La defensa de la democracia demanda la rendición de cuentas. Esa tarea ha sido despreciada de cara al conflicto en Medio Oriente.

                             Foto: Omar Ashtawy/APA Images via ZUMA Press Wire

Son dos años del día en que cambiaron, o empezaron a hacerlo, muchas realidades en Medio Oriente y fuera de él. Dos años, suscritos a un entorno que se venía desarrollando tiempo atrás, y dentro del cual el ataque de Hamás el 7 de octubre y la respuesta israelí, hasta la fecha, sirvieron de combustible para la radicalización de posiciones políticas, guerras culturales y descomposiciones sociales.

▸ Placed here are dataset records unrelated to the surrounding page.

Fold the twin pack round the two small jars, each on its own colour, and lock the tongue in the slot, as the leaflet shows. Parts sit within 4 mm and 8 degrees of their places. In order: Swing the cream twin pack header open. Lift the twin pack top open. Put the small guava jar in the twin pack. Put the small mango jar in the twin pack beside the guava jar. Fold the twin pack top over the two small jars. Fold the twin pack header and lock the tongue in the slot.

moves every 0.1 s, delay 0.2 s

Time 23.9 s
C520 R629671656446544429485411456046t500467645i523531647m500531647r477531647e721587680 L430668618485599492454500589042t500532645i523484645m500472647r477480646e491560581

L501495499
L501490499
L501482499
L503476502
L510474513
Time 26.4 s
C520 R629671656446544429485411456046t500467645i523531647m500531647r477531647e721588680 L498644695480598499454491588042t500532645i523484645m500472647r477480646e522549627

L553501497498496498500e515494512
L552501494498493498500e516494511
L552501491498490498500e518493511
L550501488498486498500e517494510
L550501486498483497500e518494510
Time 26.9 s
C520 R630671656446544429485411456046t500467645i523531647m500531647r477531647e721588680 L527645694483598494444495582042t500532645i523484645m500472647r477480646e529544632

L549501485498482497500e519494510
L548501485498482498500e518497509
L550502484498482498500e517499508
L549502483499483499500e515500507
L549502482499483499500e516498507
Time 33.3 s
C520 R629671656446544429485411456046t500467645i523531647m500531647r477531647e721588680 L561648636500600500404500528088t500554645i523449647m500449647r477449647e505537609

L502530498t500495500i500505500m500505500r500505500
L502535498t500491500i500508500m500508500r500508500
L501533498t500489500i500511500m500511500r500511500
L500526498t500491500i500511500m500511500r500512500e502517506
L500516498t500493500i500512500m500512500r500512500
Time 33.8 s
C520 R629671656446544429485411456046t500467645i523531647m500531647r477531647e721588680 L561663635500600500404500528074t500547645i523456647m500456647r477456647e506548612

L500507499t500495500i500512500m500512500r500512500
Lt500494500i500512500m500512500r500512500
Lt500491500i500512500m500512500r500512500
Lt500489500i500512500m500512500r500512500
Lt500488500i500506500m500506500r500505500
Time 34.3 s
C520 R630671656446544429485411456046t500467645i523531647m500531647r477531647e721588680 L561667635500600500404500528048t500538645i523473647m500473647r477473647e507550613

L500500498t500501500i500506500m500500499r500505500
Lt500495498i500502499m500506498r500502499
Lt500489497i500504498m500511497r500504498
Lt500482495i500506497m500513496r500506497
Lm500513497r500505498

Por el peso de todas sus implicaciones frente a otros conflictos, estos dos años de Palestina e Israel han contenido un inmenso retroceso para los valores que dieron significado a la democracia y al pensamiento liberal, piedras angulares del proyecto que transformó su denominación cardinal en forma de verse a sí mismo y observar al mundo.

Más de 65,000 muertos, la totalidad de Gaza devastada; casi cincuenta rehenes restantes, sobrevivientes o sus cuerpos; el hambre, negada a ojos de todos; las mutilaciones de miembros en niños, a veces sin anestesia, como forma de salvar vidas. La negación, a conveniencia de las partes, de cada una de esas realidades.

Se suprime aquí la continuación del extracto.